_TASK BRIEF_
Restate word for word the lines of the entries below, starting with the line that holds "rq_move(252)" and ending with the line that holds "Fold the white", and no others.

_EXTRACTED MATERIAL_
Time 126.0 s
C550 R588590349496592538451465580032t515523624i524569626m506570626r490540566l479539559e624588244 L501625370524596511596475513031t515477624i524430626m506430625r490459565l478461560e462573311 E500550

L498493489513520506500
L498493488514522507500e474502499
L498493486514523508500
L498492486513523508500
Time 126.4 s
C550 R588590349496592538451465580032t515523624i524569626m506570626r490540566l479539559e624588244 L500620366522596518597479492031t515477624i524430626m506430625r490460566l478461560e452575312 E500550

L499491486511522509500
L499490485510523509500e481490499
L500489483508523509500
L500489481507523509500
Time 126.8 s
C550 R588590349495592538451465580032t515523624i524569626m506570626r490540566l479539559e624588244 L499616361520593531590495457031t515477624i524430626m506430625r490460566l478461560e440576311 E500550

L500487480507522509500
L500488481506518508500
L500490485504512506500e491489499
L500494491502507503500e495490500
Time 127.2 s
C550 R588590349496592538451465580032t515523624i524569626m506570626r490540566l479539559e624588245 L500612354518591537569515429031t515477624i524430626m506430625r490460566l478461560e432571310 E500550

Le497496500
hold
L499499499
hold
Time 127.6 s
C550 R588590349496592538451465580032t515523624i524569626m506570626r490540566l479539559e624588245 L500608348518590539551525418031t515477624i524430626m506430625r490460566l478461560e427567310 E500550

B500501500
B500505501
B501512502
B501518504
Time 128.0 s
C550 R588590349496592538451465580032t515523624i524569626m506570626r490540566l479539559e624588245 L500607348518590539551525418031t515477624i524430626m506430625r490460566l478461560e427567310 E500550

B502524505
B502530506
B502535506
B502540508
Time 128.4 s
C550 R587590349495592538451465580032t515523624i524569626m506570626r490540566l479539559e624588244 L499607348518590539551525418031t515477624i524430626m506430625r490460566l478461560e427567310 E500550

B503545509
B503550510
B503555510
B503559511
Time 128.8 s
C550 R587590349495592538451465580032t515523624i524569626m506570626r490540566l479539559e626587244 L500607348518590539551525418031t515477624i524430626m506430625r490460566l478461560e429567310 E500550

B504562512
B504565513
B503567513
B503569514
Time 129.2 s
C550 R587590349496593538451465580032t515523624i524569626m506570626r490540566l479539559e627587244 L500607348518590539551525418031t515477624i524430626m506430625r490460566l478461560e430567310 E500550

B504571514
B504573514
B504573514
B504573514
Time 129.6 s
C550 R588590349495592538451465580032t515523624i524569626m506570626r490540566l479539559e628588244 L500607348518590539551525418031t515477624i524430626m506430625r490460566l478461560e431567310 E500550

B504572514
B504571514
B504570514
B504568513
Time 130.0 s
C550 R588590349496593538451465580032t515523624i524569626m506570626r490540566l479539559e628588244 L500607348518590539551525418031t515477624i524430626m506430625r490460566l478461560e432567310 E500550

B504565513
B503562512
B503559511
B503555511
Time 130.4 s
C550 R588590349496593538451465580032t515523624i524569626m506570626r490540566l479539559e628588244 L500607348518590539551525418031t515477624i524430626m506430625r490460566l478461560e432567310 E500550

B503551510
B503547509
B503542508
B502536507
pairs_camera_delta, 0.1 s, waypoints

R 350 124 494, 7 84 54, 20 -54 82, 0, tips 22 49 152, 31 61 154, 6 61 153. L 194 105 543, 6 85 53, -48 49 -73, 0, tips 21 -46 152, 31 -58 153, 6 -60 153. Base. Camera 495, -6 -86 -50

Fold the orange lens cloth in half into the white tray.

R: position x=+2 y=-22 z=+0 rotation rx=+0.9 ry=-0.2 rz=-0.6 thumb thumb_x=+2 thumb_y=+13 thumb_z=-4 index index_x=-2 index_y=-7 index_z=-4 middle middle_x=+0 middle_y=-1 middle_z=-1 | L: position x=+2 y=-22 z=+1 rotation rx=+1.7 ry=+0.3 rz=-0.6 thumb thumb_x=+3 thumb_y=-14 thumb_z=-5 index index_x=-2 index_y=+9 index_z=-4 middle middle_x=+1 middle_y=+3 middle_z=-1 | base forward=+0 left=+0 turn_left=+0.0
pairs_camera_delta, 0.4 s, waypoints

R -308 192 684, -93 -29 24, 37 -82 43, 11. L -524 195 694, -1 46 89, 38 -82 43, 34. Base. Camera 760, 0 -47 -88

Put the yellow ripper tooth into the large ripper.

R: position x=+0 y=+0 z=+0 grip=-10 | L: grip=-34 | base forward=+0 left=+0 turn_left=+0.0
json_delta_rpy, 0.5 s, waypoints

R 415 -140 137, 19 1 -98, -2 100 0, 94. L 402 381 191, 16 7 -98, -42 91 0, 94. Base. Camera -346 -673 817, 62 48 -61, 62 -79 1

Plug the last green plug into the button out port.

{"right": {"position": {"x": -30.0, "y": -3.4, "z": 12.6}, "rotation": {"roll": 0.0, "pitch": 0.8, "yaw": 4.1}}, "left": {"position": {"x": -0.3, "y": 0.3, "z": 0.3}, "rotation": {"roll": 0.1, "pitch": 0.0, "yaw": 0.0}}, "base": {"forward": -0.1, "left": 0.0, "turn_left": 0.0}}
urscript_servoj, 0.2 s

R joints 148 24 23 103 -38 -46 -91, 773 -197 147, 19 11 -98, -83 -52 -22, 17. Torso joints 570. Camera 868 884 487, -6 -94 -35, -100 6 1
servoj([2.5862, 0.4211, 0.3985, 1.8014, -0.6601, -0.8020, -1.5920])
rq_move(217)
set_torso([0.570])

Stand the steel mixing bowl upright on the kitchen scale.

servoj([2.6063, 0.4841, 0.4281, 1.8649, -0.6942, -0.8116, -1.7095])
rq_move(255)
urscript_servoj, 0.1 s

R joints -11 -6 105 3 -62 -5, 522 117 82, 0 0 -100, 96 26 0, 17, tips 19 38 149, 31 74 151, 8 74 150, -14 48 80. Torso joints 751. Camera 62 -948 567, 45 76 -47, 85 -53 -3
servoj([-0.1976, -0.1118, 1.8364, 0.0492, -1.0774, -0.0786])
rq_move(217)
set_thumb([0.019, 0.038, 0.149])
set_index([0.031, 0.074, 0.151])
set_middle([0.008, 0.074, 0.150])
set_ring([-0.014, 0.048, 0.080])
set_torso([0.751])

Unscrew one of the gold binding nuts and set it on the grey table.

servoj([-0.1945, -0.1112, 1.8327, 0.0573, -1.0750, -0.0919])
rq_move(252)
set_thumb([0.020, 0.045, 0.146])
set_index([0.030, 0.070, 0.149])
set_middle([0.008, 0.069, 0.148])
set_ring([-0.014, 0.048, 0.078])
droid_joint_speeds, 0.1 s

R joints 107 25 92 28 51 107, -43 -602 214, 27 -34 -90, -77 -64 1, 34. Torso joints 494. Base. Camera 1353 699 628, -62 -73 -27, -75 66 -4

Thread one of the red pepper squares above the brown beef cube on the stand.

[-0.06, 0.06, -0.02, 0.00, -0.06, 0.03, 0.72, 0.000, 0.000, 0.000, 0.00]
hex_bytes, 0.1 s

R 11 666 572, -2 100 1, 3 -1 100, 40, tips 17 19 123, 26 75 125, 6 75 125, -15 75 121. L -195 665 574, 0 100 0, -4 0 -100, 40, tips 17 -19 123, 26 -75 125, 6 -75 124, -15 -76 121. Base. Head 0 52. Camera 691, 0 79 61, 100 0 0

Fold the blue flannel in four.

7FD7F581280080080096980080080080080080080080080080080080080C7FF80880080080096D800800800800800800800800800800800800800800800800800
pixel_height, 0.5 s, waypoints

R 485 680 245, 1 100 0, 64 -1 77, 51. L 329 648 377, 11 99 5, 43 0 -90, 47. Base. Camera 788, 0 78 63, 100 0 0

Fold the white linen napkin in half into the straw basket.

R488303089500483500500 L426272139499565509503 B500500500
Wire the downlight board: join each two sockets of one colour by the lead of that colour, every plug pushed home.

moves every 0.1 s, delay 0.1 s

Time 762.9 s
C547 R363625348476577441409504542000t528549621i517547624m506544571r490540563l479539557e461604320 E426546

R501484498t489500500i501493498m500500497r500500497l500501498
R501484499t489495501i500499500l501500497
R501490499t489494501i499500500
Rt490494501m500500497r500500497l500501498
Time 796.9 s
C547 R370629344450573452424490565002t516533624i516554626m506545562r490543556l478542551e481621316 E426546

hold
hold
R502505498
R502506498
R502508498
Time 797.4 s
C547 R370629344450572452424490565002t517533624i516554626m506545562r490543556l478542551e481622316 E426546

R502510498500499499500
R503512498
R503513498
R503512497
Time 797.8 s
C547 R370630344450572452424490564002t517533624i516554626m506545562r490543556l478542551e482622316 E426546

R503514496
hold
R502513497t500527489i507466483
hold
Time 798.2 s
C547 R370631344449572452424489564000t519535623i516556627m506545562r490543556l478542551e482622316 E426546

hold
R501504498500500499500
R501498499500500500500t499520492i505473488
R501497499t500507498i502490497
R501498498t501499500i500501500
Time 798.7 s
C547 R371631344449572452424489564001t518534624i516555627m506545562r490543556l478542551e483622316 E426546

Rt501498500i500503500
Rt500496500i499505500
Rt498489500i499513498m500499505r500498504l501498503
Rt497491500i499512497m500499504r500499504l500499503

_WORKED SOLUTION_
rq_move(252)
set_thumb([0.020, 0.045, 0.146])
set_index([0.030, 0.070, 0.149])
set_middle([0.008, 0.069, 0.148])
set_ring([-0.014, 0.048, 0.078])
droid_joint_speeds, 0.1 s

R joints 107 25 92 28 51 107, -43 -602 214, 27 -34 -90, -77 -64 1, 34. Torso joints 494. Base. Camera 1353 699 628, -62 -73 -27, -75 66 -4

Thread one of the red pepper squares above the brown beef cube on the stand.

[-0.06, 0.06, -0.02, 0.00, -0.06, 0.03, 0.72, 0.000, 0.000, 0.000, 0.00]
hex_bytes, 0.1 s

R 11 666 572, -2 100 1, 3 -1 100, 40, tips 17 19 123, 26 75 125, 6 75 125, -15 75 121. L -195 665 574, 0 100 0, -4 0 -100, 40, tips 17 -19 123, 26 -75 125, 6 -75 124, -15 -76 121. Base. Head 0 52. Camera 691, 0 79 61, 100 0 0

Fold the blue flannel in four.

7FD7F581280080080096980080080080080080080080080080080080080C7FF80880080080096D800800800800800800800800800800800800800800800800800
pixel_height, 0.5 s, waypoints

R 485 680 245, 1 100 0, 64 -1 77, 51. L 329 648 377, 11 99 5, 43 0 -90, 47. Base. Camera 788, 0 78 63, 100 0 0

Fold the white linen napkin in half into the straw basket.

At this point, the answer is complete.